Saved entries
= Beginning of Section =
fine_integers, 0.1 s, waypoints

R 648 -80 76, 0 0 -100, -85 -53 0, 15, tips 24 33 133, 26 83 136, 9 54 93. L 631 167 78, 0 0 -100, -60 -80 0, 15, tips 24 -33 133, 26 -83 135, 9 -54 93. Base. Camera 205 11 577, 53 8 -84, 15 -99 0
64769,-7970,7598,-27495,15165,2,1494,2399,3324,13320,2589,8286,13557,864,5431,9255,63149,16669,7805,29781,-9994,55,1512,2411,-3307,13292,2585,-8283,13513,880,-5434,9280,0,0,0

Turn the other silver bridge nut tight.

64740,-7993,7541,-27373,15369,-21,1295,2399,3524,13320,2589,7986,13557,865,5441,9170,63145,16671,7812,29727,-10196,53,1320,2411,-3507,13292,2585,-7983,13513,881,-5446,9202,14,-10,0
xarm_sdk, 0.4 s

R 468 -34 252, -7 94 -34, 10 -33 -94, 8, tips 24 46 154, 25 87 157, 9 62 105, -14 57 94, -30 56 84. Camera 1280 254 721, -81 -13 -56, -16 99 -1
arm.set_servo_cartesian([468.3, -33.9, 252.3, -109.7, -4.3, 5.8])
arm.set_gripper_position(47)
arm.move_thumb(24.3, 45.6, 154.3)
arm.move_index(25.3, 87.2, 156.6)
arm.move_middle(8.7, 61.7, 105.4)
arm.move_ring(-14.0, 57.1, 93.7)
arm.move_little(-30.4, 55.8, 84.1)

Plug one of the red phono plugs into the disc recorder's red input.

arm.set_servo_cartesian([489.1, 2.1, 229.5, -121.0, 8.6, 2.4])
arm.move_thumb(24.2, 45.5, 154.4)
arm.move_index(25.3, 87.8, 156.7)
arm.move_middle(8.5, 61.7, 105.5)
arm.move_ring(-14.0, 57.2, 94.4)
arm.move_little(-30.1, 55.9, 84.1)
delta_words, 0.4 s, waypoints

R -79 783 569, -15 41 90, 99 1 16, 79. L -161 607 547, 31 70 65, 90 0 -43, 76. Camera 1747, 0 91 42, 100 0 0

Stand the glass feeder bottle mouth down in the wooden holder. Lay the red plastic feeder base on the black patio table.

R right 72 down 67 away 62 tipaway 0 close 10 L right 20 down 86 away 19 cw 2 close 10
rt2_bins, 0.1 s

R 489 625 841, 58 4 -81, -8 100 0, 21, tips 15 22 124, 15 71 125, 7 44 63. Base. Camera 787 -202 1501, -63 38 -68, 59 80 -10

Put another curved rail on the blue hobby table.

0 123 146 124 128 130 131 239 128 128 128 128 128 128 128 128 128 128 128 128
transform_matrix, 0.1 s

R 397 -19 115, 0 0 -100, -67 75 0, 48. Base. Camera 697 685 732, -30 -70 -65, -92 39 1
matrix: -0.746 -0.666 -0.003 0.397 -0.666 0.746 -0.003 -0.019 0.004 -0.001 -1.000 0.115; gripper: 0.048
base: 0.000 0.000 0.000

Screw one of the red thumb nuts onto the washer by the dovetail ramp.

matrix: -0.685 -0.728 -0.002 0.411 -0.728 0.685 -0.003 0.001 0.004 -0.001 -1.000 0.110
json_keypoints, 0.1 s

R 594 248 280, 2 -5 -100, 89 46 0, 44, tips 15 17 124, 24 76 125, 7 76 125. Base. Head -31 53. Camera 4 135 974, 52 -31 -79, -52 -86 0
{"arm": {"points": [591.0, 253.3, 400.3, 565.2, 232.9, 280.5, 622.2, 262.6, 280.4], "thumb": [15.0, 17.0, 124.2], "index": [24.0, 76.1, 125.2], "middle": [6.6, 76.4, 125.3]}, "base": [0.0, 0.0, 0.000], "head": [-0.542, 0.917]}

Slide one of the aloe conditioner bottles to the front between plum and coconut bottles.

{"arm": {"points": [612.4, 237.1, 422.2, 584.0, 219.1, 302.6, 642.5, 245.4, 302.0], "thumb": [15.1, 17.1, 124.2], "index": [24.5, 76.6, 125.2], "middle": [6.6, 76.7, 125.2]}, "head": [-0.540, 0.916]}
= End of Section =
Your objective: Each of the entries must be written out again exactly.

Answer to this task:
fine_integers, 0.1 s, waypoints

R 648 -80 76, 0 0 -100, -85 -53 0, 15, tips 24 33 133, 26 83 136, 9 54 93. L 631 167 78, 0 0 -100, -60 -80 0, 15, tips 24 -33 133, 26 -83 135, 9 -54 93. Base. Camera 205 11 577, 53 8 -84, 15 -99 0
64769,-7970,7598,-27495,15165,2,1494,2399,3324,13320,2589,8286,13557,864,5431,9255,63149,16669,7805,29781,-9994,55,1512,2411,-3307,13292,2585,-8283,13513,880,-5434,9280,0,0,0

Turn the other silver bridge nut tight.

64740,-7993,7541,-27373,15369,-21,1295,2399,3524,13320,2589,7986,13557,865,5441,9170,63145,16671,7812,29727,-10196,53,1320,2411,-3507,13292,2585,-7983,13513,881,-5446,9202,14,-10,0
xarm_sdk, 0.4 s

R 468 -34 252, -7 94 -34, 10 -33 -94, 8, tips 24 46 154, 25 87 157, 9 62 105, -14 57 94, -30 56 84. Camera 1280 254 721, -81 -13 -56, -16 99 -1
arm.set_servo_cartesian([468.3, -33.9, 252.3, -109.7, -4.3, 5.8])
arm.set_gripper_position(47)
arm.move_thumb(24.3, 45.6, 154.3)
arm.move_index(25.3, 87.2, 156.6)
arm.move_middle(8.7, 61.7, 105.4)
arm.move_ring(-14.0, 57.1, 93.7)
arm.move_little(-30.4, 55.8, 84.1)

Plug one of the red phono plugs into the disc recorder's red input.

arm.set_servo_cartesian([489.1, 2.1, 229.5, -121.0, 8.6, 2.4])
arm.move_thumb(24.2, 45.5, 154.4)
arm.move_index(25.3, 87.8, 156.7)
arm.move_middle(8.5, 61.7, 105.5)
arm.move_ring(-14.0, 57.2, 94.4)
arm.move_little(-30.1, 55.9, 84.1)
delta_words, 0.4 s, waypoints

R -79 783 569, -15 41 90, 99 1 16, 79. L -161 607 547, 31 70 65, 90 0 -43, 76. Camera 1747, 0 91 42, 100 0 0

Stand the glass feeder bottle mouth down in the wooden holder. Lay the red plastic feeder base on the black patio table.

R right 72 down 67 away 62 tipaway 0 close 10 L right 20 down 86 away 19 cw 2 close 10
rt2_bins, 0.1 s

R 489 625 841, 58 4 -81, -8 100 0, 21, tips 15 22 124, 15 71 125, 7 44 63. Base. Camera 787 -202 1501, -63 38 -68, 59 80 -10

Put another curved rail on the blue hobby table.

0 123 146 124 128 130 131 239 128 128 128 128 128 128 128 128 128 128 128 128
transform_matrix, 0.1 s

R 397 -19 115, 0 0 -100, -67 75 0, 48. Base. Camera 697 685 732, -30 -70 -65, -92 39 1
matrix: -0.746 -0.666 -0.003 0.397 -0.666 0.746 -0.003 -0.019 0.004 -0.001 -1.000 0.115; gripper: 0.048
base: 0.000 0.000 0.000

Screw one of the red thumb nuts onto the washer by the dovetail ramp.

matrix: -0.685 -0.728 -0.002 0.411 -0.728 0.685 -0.003 0.001 0.004 -0.001 -1.000 0.110
json_keypoints, 0.1 s

R 594 248 280, 2 -5 -100, 89 46 0, 44, tips 15 17 124, 24 76 125, 7 76 125. Base. Head -31 53. Camera 4 135 974, 52 -31 -79, -52 -86 0
{"arm": {"points": [591.0, 253.3, 400.3, 565.2, 232.9, 280.5, 622.2, 262.6, 280.4], "thumb": [15.0, 17.0, 124.2], "index": [24.0, 76.1, 125.2], "middle": [6.6, 76.4, 125.3]}, "base": [0.0, 0.0, 0.000], "head": [-0.542, 0.917]}

Slide one of the aloe conditioner bottles to the front between plum and coconut bottles.

{"arm": {"points": [612.4, 237.1, 422.2, 584.0, 219.1, 302.6, 642.5, 245.4, 302.0], "thumb": [15.1, 17.1, 124.2], "index": [24.5, 76.6, 125.2], "middle": [6.6, 76.7, 125.2]}, "head": [-0.540, 0.916]}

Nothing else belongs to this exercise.